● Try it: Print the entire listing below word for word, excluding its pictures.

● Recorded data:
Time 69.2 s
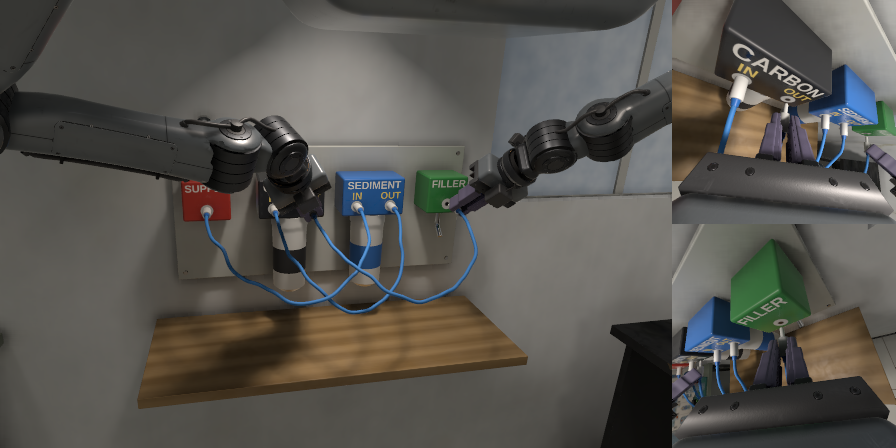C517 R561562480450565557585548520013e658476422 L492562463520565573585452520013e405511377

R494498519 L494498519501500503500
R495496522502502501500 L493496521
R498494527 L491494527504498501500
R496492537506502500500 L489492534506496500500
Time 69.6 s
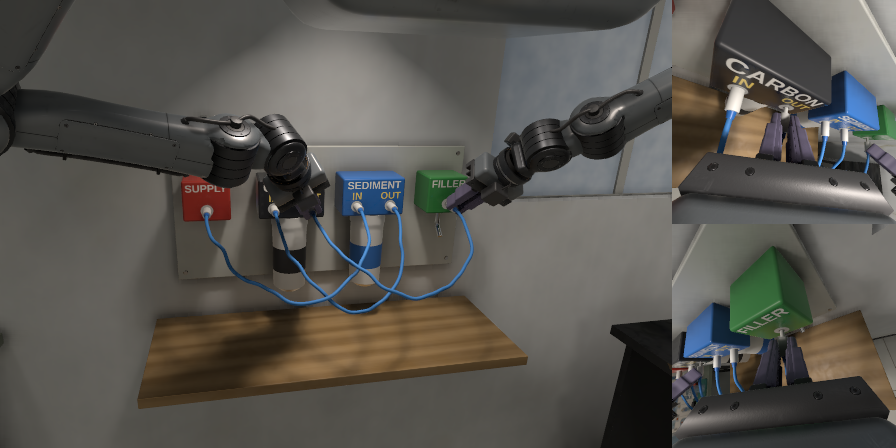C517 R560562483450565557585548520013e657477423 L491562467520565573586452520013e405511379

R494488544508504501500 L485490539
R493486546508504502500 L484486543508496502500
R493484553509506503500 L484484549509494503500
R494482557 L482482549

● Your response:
Time 69.2 s
C517 R561562480450565557585548520013e658476422 L492562463520565573585452520013e405511377

R494498519 L494498519501500503500
R495496522502502501500 L493496521
R498494527 L491494527504498501500
R496492537506502500500 L489492534506496500500
Time 69.6 s
C517 R560562483450565557585548520013e657477423 L491562467520565573586452520013e405511379

R494488544508504501500 L485490539
R493486546508504502500 L484486543508496502500
R493484553509506503500 L484484549509494503500
R494482557 L482482549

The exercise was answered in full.